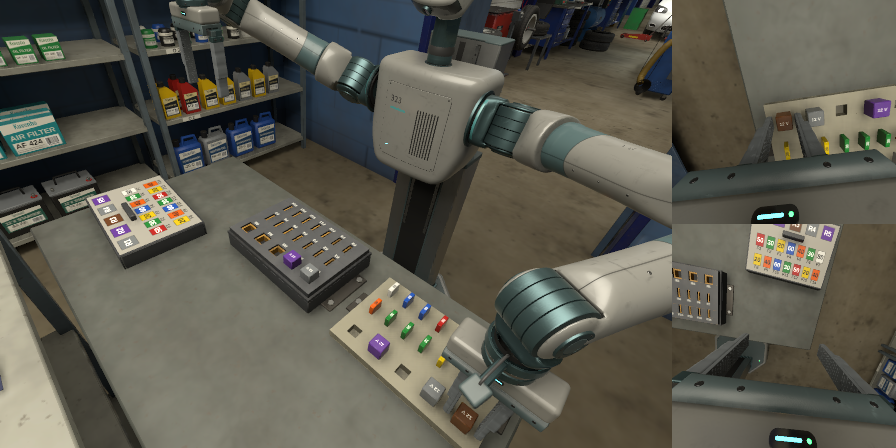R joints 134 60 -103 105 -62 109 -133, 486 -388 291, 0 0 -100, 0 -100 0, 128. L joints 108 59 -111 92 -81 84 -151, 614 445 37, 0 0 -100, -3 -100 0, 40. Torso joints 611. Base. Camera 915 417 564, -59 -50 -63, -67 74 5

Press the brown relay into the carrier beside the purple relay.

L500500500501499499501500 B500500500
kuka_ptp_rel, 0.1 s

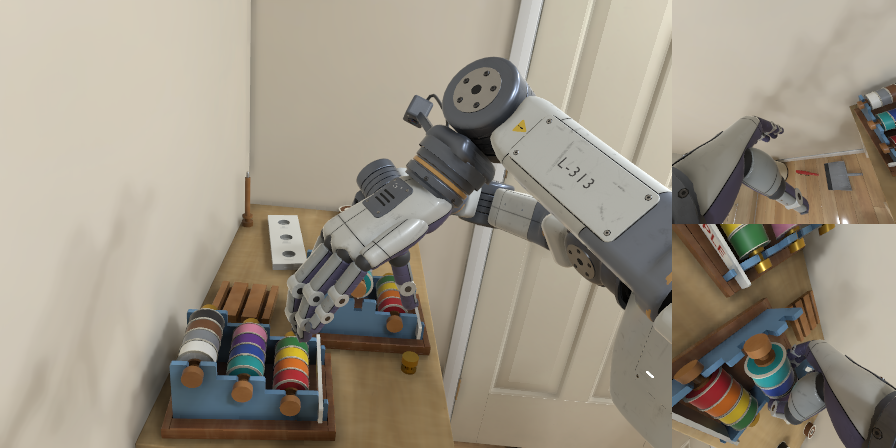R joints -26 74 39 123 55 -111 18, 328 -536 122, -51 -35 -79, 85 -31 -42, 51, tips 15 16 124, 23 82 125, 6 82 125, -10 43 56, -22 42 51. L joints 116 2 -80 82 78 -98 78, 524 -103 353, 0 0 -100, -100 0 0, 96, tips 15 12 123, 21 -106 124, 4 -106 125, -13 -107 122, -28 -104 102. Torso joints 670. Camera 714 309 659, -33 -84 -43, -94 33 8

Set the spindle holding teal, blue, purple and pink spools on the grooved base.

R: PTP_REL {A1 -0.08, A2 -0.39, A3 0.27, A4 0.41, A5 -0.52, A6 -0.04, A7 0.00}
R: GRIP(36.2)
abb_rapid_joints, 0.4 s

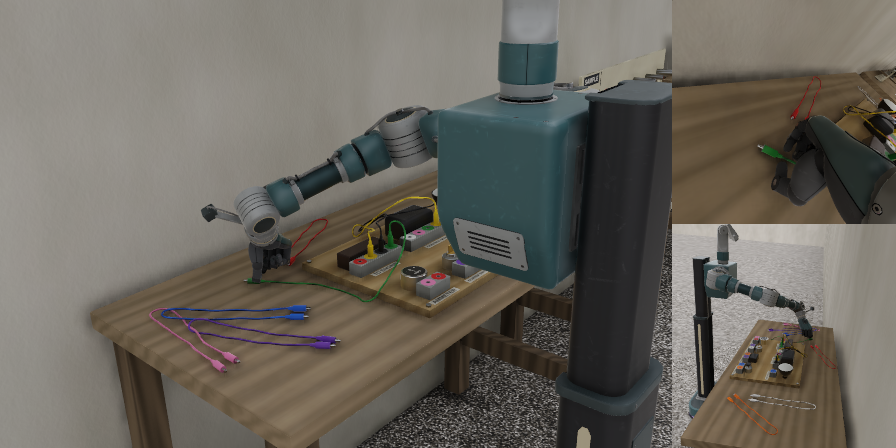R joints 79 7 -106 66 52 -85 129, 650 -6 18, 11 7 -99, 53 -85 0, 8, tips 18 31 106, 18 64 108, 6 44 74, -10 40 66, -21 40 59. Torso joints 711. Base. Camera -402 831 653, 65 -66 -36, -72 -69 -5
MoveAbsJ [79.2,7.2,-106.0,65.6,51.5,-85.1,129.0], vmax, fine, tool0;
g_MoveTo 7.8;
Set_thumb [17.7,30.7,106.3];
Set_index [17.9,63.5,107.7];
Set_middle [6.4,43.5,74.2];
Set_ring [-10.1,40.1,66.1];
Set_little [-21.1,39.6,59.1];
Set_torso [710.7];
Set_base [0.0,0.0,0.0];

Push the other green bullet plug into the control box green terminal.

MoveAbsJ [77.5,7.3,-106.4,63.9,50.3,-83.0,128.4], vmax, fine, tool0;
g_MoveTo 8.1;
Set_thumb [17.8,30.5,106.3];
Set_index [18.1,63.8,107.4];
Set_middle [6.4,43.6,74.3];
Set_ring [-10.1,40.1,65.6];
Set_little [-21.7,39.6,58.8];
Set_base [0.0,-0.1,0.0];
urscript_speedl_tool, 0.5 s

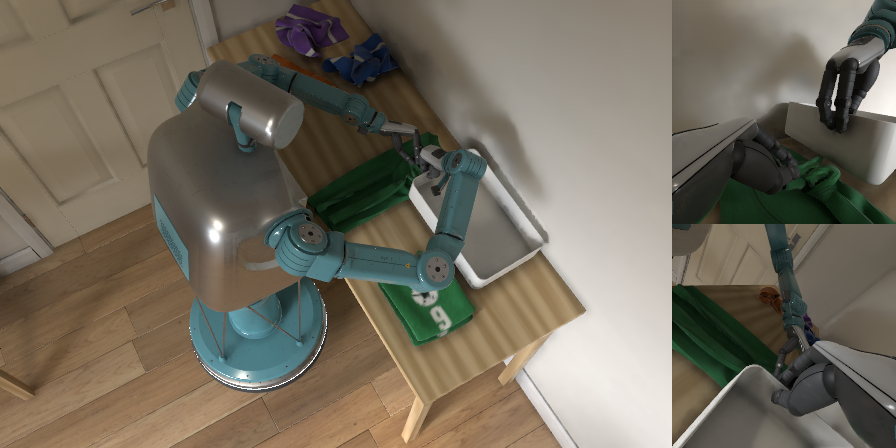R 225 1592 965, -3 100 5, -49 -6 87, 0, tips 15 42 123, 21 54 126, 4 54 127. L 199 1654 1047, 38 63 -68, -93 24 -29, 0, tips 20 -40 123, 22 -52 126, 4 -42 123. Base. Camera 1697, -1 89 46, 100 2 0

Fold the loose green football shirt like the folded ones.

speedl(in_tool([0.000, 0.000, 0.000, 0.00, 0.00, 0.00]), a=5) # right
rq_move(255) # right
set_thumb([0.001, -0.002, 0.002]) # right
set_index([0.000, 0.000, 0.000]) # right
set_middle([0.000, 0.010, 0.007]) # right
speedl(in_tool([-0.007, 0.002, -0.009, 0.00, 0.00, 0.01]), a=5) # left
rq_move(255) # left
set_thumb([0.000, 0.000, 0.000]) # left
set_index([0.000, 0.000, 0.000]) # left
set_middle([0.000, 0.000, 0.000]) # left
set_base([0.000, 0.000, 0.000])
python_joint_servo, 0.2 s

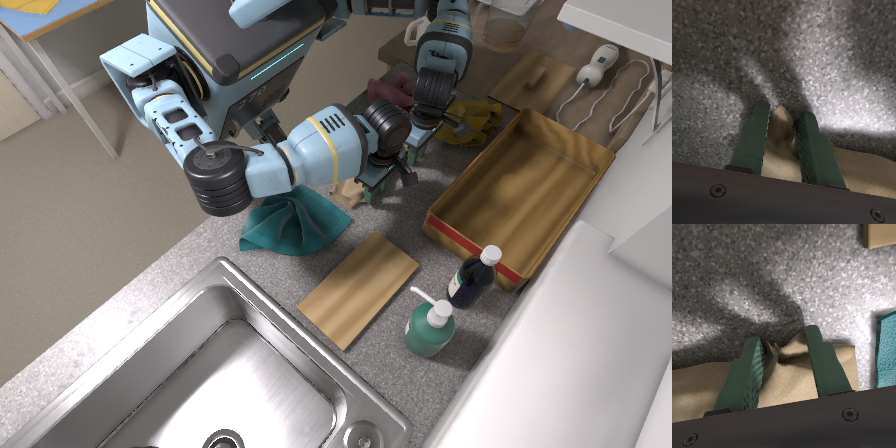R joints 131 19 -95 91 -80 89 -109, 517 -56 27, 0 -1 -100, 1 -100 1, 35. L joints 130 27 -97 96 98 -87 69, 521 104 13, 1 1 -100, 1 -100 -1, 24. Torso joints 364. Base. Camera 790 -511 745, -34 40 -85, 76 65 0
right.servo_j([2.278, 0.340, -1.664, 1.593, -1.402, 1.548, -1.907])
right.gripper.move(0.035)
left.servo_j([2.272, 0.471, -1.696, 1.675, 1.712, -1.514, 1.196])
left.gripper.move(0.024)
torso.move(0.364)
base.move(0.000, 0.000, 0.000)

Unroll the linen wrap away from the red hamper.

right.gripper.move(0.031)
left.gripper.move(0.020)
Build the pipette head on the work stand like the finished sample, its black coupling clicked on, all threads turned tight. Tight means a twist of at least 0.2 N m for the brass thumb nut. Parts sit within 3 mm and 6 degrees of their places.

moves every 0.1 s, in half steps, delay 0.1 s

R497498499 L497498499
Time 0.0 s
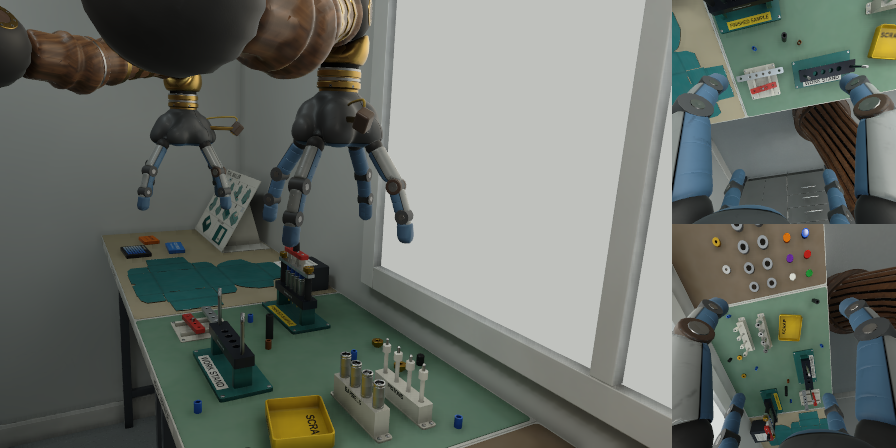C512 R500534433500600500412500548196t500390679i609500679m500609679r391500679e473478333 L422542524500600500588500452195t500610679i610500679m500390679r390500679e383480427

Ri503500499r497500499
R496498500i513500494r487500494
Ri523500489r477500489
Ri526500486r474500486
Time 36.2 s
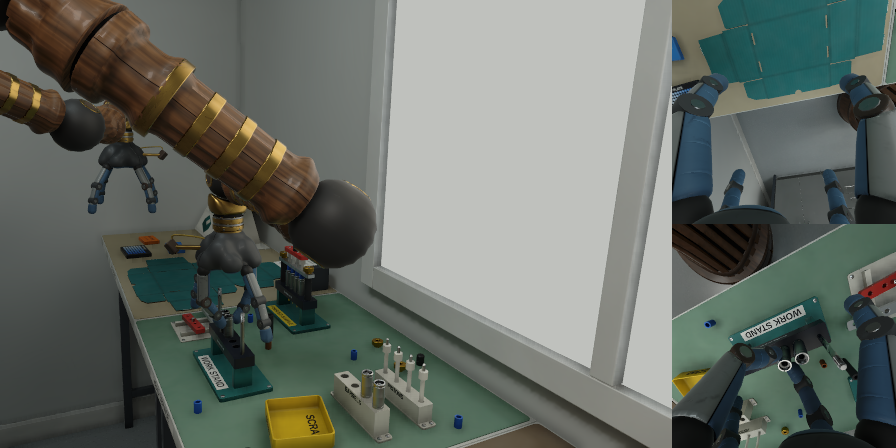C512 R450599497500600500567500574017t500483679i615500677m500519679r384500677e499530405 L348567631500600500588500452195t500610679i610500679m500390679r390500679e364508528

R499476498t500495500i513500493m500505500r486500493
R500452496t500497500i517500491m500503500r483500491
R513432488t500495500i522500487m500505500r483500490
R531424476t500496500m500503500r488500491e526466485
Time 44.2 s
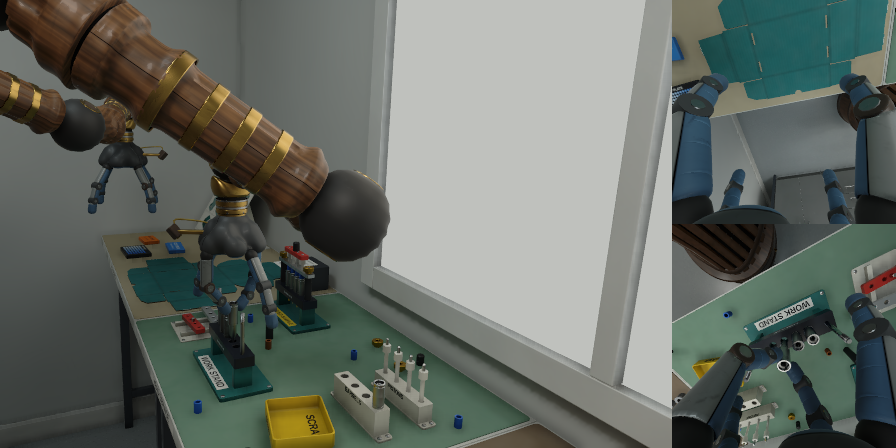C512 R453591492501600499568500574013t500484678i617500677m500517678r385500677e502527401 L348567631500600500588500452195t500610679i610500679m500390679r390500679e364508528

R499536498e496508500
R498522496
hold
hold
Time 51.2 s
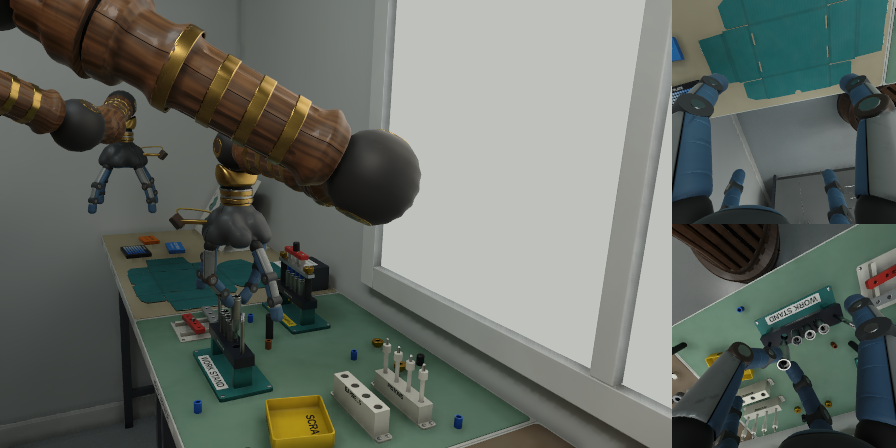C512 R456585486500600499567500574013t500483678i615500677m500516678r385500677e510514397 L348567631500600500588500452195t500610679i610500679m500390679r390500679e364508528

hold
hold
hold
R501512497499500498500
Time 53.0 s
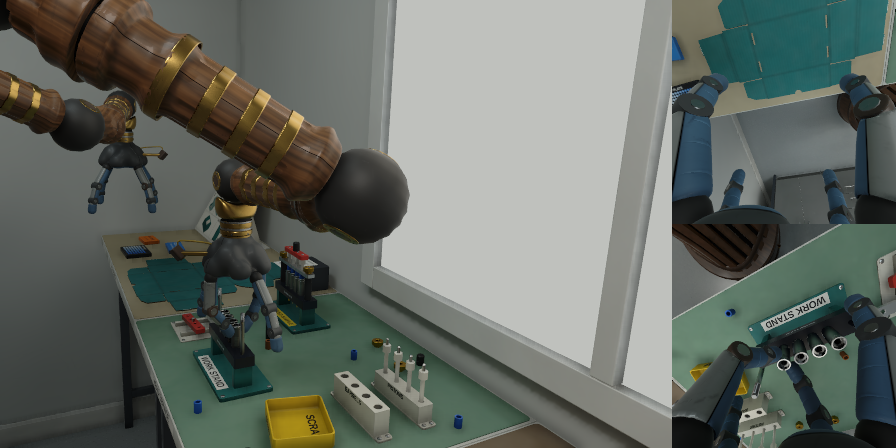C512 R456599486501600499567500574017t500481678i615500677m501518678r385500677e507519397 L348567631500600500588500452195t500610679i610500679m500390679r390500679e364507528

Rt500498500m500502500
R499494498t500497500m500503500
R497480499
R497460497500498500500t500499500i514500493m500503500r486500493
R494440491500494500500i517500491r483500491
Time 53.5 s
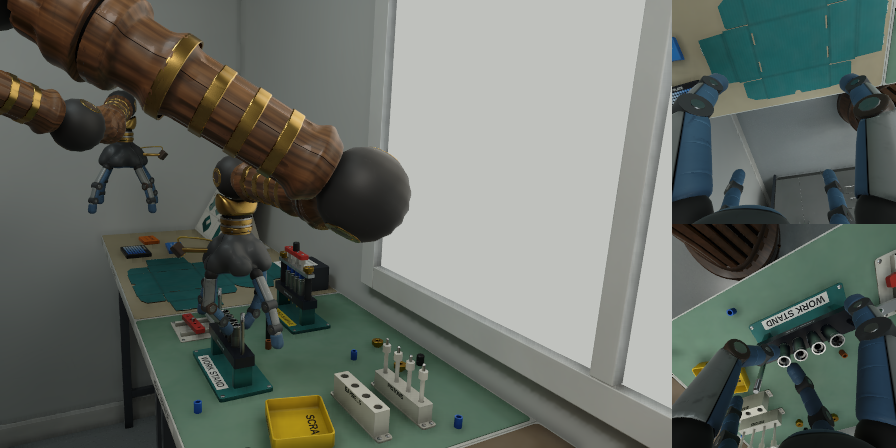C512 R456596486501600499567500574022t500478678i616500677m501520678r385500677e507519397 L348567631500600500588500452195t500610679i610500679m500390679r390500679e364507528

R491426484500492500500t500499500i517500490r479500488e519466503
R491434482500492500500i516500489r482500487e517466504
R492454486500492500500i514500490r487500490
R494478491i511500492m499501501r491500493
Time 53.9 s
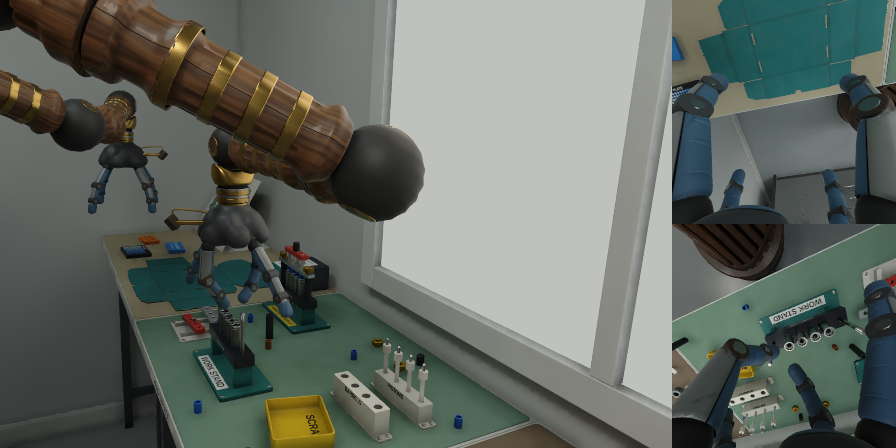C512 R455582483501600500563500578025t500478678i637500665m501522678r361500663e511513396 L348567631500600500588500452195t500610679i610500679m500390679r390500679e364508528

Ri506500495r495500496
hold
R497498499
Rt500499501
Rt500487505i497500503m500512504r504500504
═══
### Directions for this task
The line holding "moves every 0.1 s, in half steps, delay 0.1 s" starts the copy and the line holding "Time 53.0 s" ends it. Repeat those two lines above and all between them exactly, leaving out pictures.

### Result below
moves every 0.1 s, in half steps, delay 0.1 s

R497498499 L497498499
Time 0.0 s
C512 R500534433500600500412500548196t500390679i609500679m500609679r391500679e473478333 L422542524500600500588500452195t500610679i610500679m500390679r390500679e383480427

Ri503500499r497500499
R496498500i513500494r487500494
Ri523500489r477500489
Ri526500486r474500486
Time 36.2 s
C512 R450599497500600500567500574017t500483679i615500677m500519679r384500677e499530405 L348567631500600500588500452195t500610679i610500679m500390679r390500679e364508528

R499476498t500495500i513500493m500505500r486500493
R500452496t500497500i517500491m500503500r483500491
R513432488t500495500i522500487m500505500r483500490
R531424476t500496500m500503500r488500491e526466485
Time 44.2 s
C512 R453591492501600499568500574013t500484678i617500677m500517678r385500677e502527401 L348567631500600500588500452195t500610679i610500679m500390679r390500679e364508528

R499536498e496508500
R498522496
hold
hold
Time 51.2 s
C512 R456585486500600499567500574013t500483678i615500677m500516678r385500677e510514397 L348567631500600500588500452195t500610679i610500679m500390679r390500679e364508528

hold
hold
hold
R501512497499500498500
Time 53.0 s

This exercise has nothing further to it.